A failure in logic through the decades regarding kava.
Hello kava lovers, let’s take a stab at something that quite a number of researchers like to cite as “evidence” which attempts to support the thought that even aqueous (traditional prep) kava preparations can be hepatotoxic, or cause liver damage.
Lucky for us it’s a simple, short adverse event report from, you guessed it, 2001. Also, as is tradition, the details leave much to be desired, however we can tease out the likely culprit, and spoiler alert, it’s not kava.
We’ll be focusing specifically on the following adverse event report details:
Humberston, C. L., J. Akhtar, and E. P. Krenzelok. 2003. “Acute Hepatitis Induced by Kava Kava.” Journal of Toxicology. Clinical Toxicology 41 (2): 109–13. https://doi.org/10.1081/clt-120019123.
The text discusses a case where a 14-year-old girl developed acute hepatitis, a severe inflammation of the liver. Despite initial treatments, her condition worsened, leading to liver failure and necessitating a liver transplant. The report emphasizes the potential hepatotoxicity of kava, however it fails the standard tests of logic. They say she was consuming two tablets per day of these, however…Celestial Seasonings NEVER has released any product outside of the teabag format. These “tablets” don’t and never have existed.
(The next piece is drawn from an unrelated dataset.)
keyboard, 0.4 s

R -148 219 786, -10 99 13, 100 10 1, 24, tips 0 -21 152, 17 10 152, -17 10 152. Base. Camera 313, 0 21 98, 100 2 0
While egregious, this might actually be one of the least of the problems with this “report”.
The paper concluded that the consumption of between 30mg/day and 100mg/day kava extract from “Celestial Seasonings” Tea bags was the primary factor for the severe necrotic hepatitis in the 14-year-old girl. However, there seems to be an omission in the study regarding the impact of another drug she was being administered, ranitidine. This could indeed provide a significant counter-argument to the original study, based on several points:
- Incomplete Assessment of Variables: A well-constructed medical study will aim to control for as many variables as possible, particularly those that might reasonably be expected to influence the outcome. Ranitidine, known for its hepatic negative effects, was not addressed in the study at all, thus failing to consider an important variable in the patient’s condition. Additionally, the botanical product in question was not a singular kava product, and contained a multitude of other botanical extracts and ingredients. Finally, the study never ascertained whether the patient did indeed have kavalactones in their system.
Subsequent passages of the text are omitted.